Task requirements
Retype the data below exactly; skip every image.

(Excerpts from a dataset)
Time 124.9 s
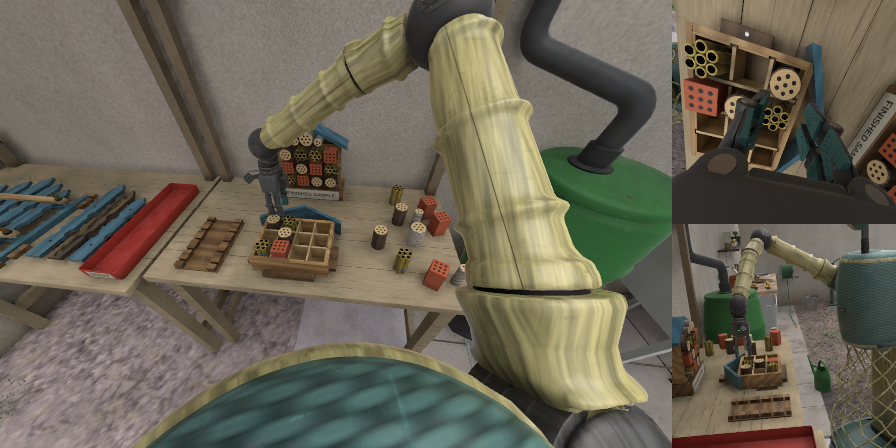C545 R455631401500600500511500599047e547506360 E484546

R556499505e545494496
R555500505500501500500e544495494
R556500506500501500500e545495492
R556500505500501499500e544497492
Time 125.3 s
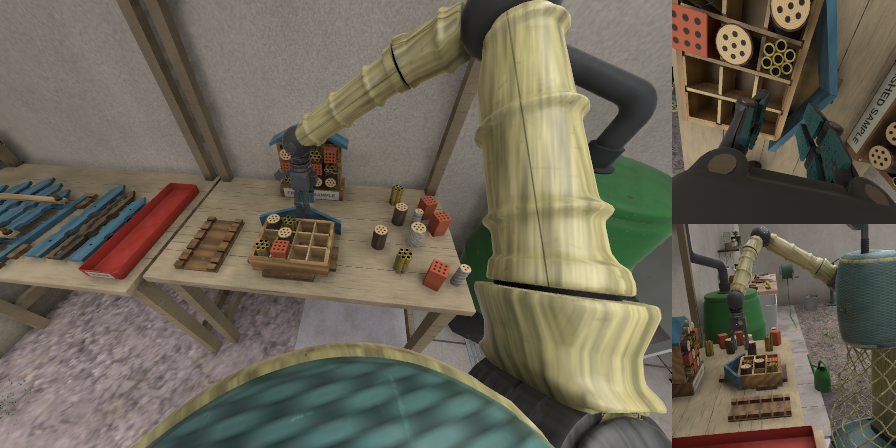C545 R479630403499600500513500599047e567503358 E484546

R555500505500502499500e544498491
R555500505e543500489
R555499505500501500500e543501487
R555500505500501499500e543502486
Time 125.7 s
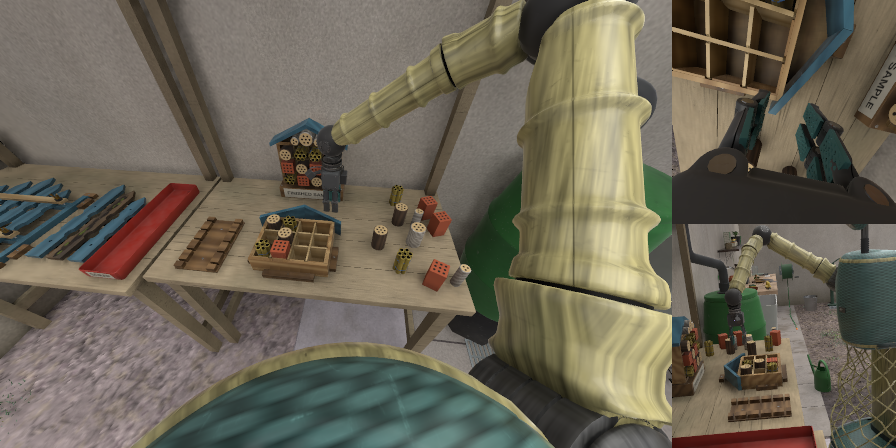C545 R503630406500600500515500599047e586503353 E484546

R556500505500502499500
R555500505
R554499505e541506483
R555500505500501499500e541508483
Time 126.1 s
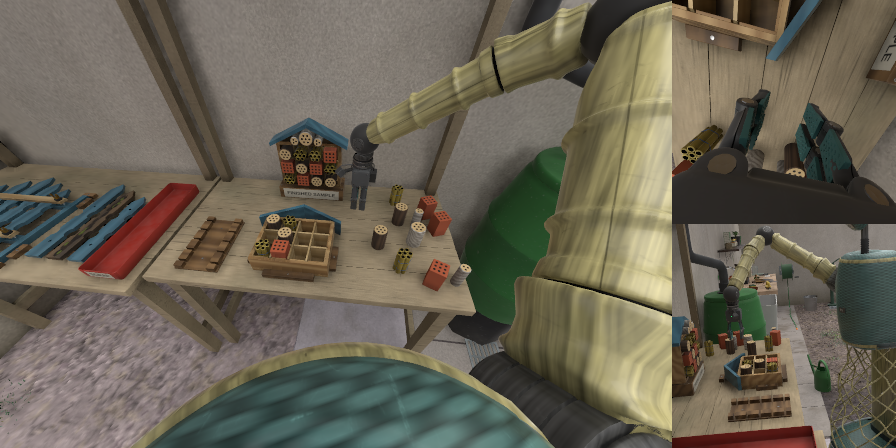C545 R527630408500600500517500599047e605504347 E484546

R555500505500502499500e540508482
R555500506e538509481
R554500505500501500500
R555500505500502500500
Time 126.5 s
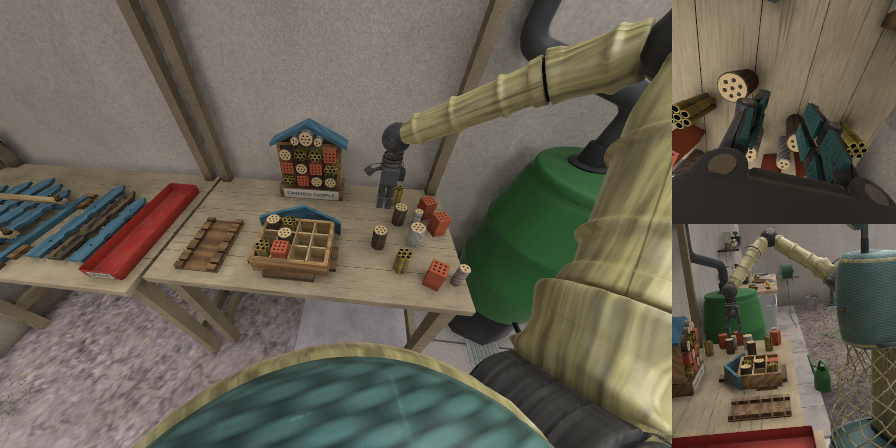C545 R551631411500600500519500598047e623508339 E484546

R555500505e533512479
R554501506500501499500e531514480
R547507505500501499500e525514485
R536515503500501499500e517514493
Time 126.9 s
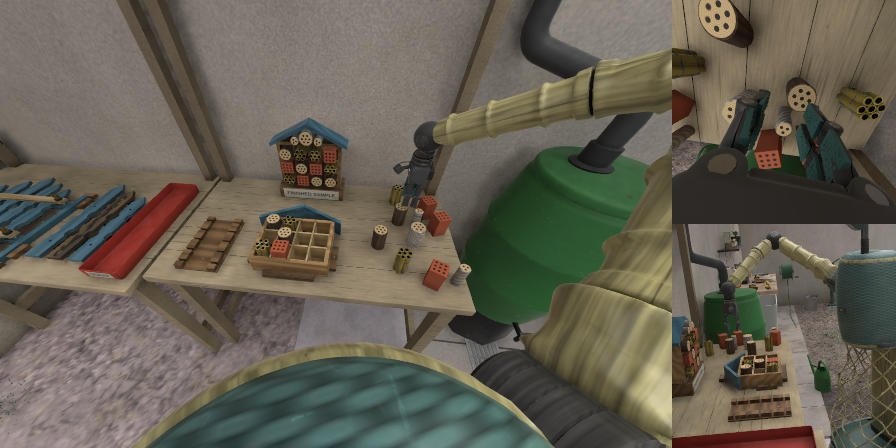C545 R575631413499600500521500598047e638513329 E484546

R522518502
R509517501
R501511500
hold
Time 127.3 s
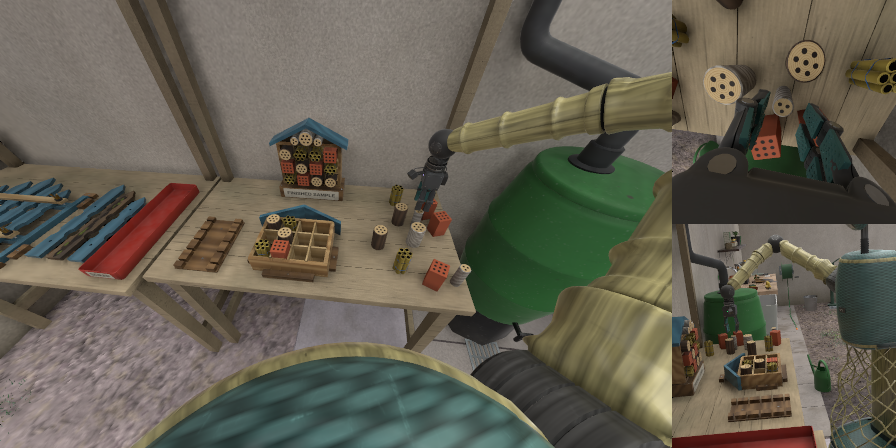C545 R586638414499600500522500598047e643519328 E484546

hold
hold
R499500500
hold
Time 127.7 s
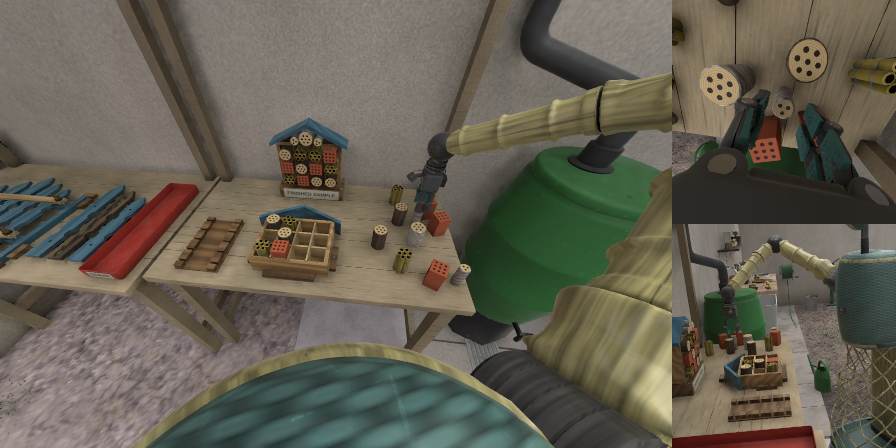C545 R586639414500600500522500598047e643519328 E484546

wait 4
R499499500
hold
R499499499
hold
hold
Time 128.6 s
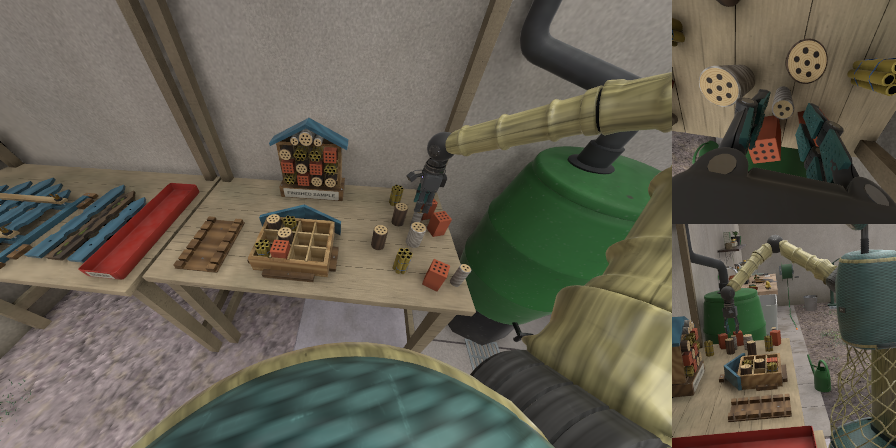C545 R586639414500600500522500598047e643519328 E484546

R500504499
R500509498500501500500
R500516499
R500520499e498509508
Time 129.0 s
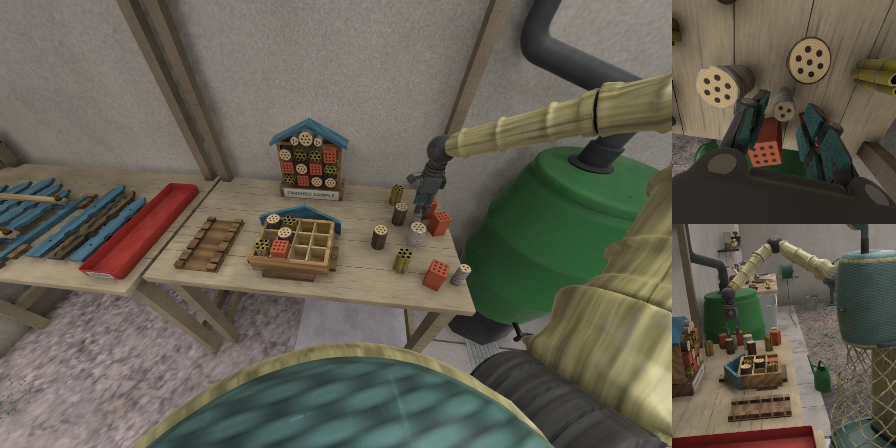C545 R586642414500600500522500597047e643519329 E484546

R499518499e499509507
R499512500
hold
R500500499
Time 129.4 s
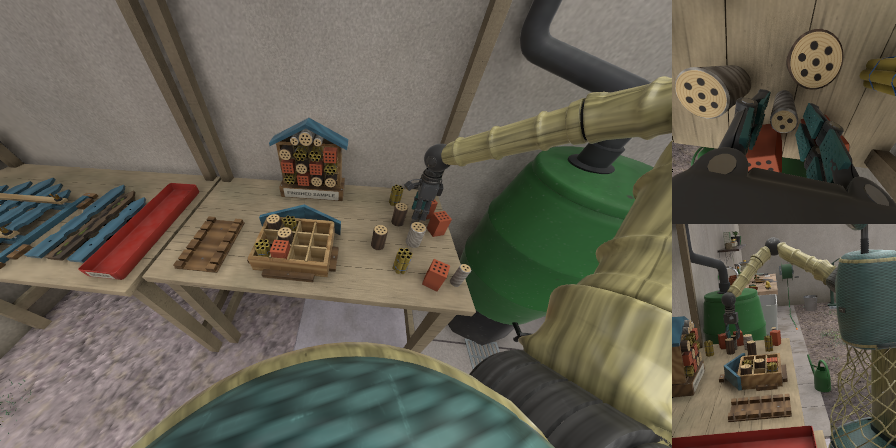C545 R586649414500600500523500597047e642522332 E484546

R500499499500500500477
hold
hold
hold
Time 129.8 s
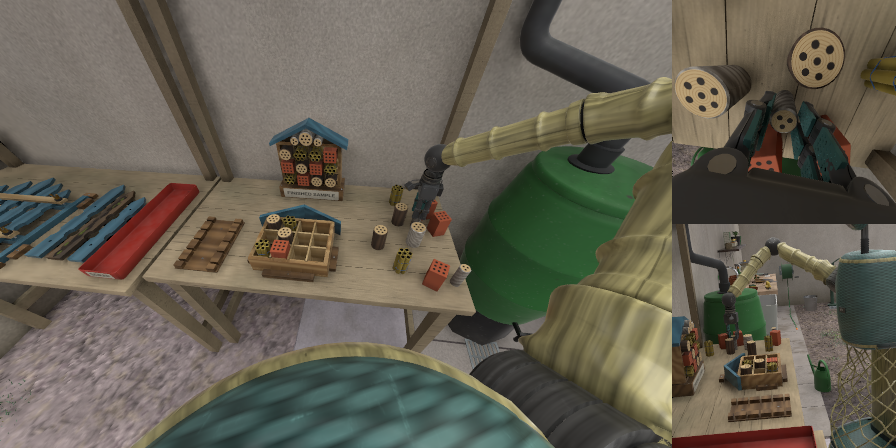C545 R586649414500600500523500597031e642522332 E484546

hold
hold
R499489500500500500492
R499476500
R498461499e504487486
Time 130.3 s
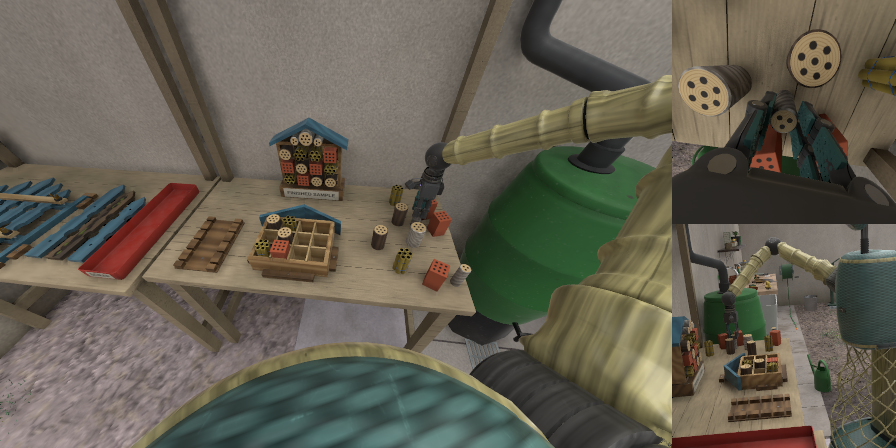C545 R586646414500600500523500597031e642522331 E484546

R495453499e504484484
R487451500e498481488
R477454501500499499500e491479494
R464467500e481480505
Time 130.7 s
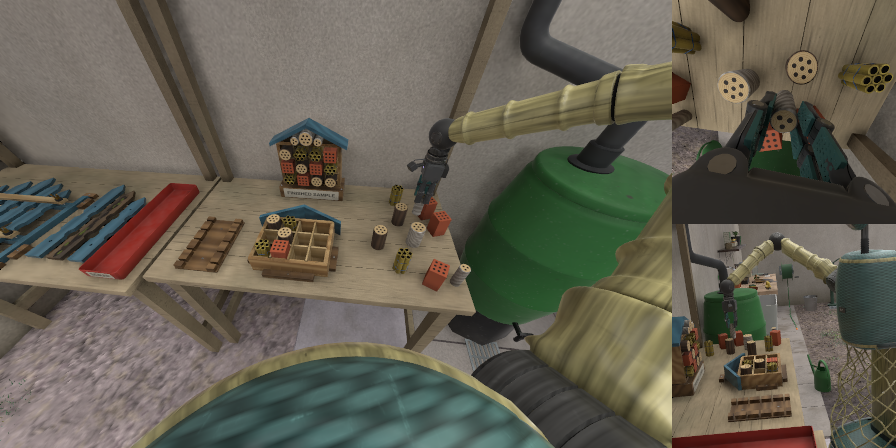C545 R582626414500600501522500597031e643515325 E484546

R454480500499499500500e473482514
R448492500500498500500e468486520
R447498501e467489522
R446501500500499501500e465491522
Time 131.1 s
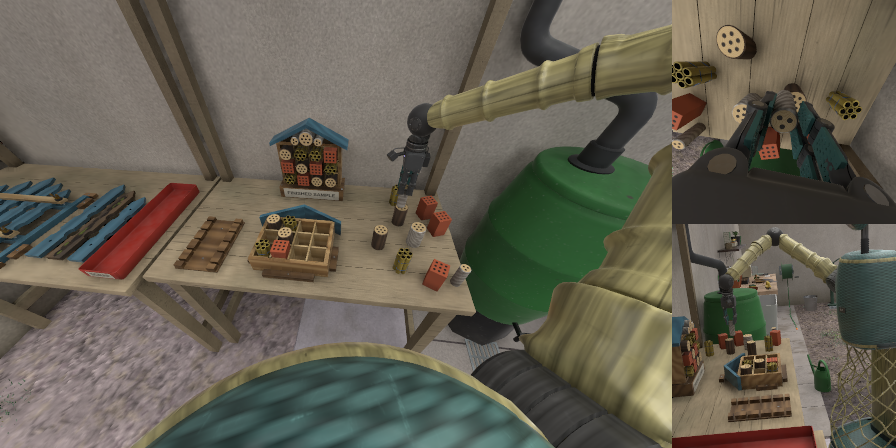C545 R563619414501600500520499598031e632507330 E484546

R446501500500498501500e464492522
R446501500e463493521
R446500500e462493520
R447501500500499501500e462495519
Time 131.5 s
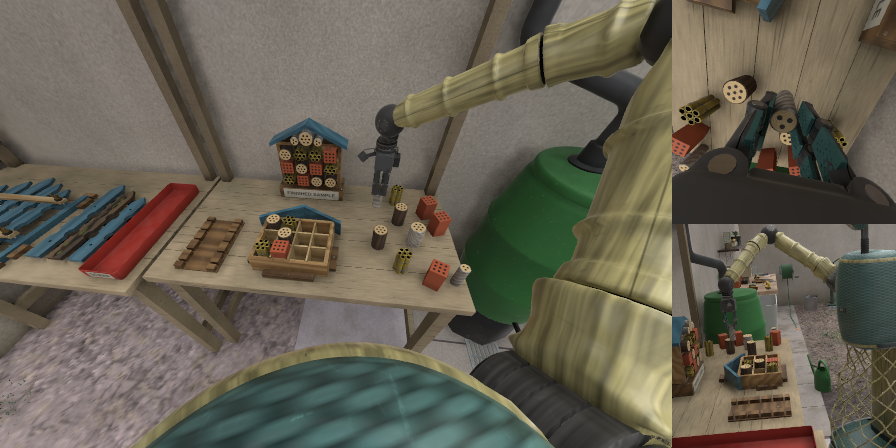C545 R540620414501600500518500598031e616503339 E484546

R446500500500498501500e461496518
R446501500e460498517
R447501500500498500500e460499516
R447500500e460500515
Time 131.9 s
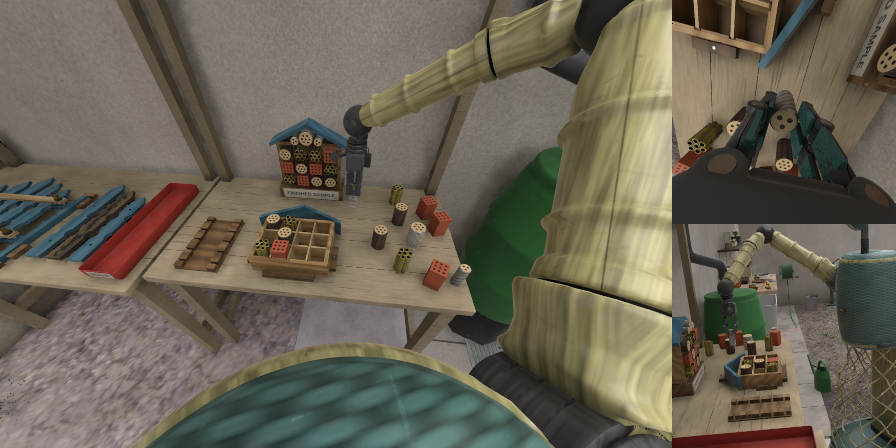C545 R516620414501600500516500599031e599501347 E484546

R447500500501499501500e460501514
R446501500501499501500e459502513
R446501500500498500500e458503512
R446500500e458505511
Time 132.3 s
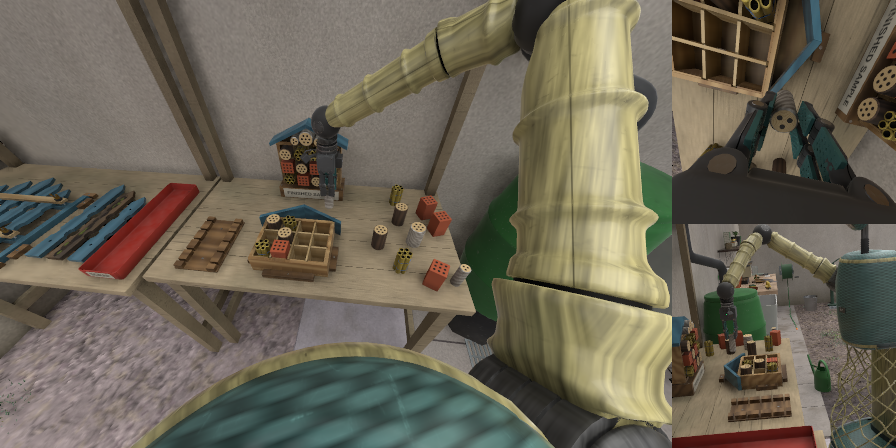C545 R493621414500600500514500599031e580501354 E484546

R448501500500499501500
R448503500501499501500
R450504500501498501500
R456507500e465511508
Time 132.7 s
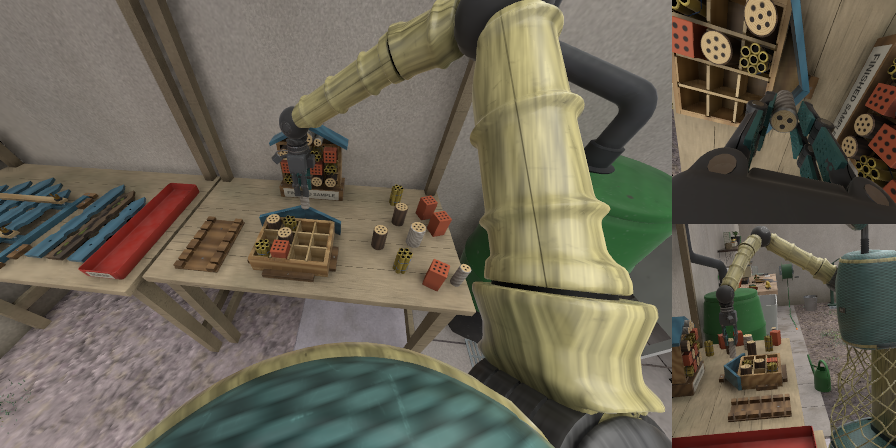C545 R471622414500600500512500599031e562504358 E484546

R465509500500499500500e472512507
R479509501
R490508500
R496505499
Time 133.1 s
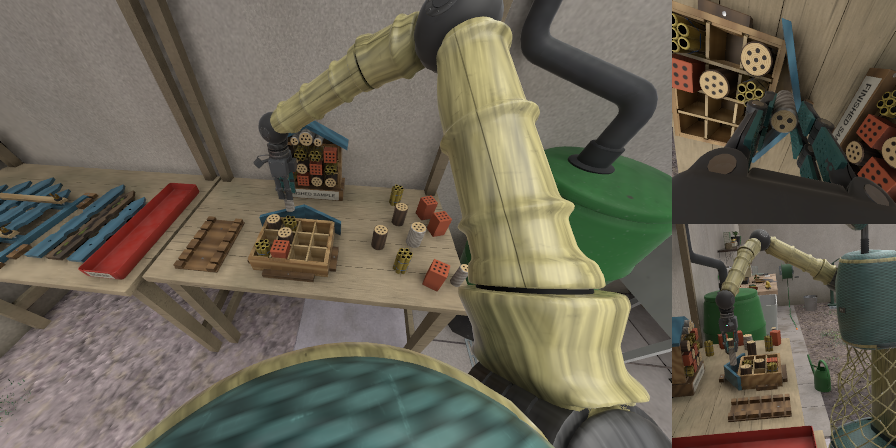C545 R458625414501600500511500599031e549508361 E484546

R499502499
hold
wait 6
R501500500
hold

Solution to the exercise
Time 124.9 s
C545 R455631401500600500511500599047e547506360 E484546

R556499505e545494496
R555500505500501500500e544495494
R556500506500501500500e545495492
R556500505500501499500e544497492
Time 125.3 s
C545 R479630403499600500513500599047e567503358 E484546

R555500505500502499500e544498491
R555500505e543500489
R555499505500501500500e543501487
R555500505500501499500e543502486
Time 125.7 s
C545 R503630406500600500515500599047e586503353 E484546

R556500505500502499500
R555500505
R554499505e541506483
R555500505500501499500e541508483
Time 126.1 s
C545 R527630408500600500517500599047e605504347 E484546

R555500505500502499500e540508482
R555500506e538509481
R554500505500501500500
R555500505500502500500
Time 126.5 s
C545 R551631411500600500519500598047e623508339 E484546

R555500505e533512479
R554501506500501499500e531514480
R547507505500501499500e525514485
R536515503500501499500e517514493
Time 126.9 s
C545 R575631413499600500521500598047e638513329 E484546

R522518502
R509517501
R501511500
hold
Time 127.3 s
C545 R586638414499600500522500598047e643519328 E484546

hold
hold
R499500500
hold
Time 127.7 s
C545 R586639414500600500522500598047e643519328 E484546

wait 4
R499499500
hold
R499499499
hold
hold
Time 128.6 s
C545 R586639414500600500522500598047e643519328 E484546

R500504499
R500509498500501500500
R500516499
R500520499e498509508
Time 129.0 s
C545 R586642414500600500522500597047e643519329 E484546

R499518499e499509507
R499512500
hold
R500500499
Time 129.4 s
C545 R586649414500600500523500597047e642522332 E484546

R500499499500500500477
hold
hold
hold
Time 129.8 s
C545 R586649414500600500523500597031e642522332 E484546

hold
hold
R499489500500500500492
R499476500
R498461499e504487486
Time 130.3 s
C545 R586646414500600500523500597031e642522331 E484546

R495453499e504484484
R487451500e498481488
R477454501500499499500e491479494
R464467500e481480505
Time 130.7 s
C545 R582626414500600501522500597031e643515325 E484546

R454480500499499500500e473482514
R448492500500498500500e468486520
R447498501e467489522
R446501500500499501500e465491522
Time 131.1 s
C545 R563619414501600500520499598031e632507330 E484546

R446501500500498501500e464492522
R446501500e463493521
R446500500e462493520
R447501500500499501500e462495519
Time 131.5 s
C545 R540620414501600500518500598031e616503339 E484546

R446500500500498501500e461496518
R446501500e460498517
R447501500500498500500e460499516
R447500500e460500515
Time 131.9 s
C545 R516620414501600500516500599031e599501347 E484546

R447500500501499501500e460501514
R446501500501499501500e459502513
R446501500500498500500e458503512
R446500500e458505511
Time 132.3 s
C545 R493621414500600500514500599031e580501354 E484546

R448501500500499501500
R448503500501499501500
R450504500501498501500
R456507500e465511508
Time 132.7 s
C545 R471622414500600500512500599031e562504358 E484546

R465509500500499500500e472512507
R479509501
R490508500
R496505499
Time 133.1 s
C545 R458625414501600500511500599031e549508361 E484546

R499502499
hold
wait 6
R501500500
hold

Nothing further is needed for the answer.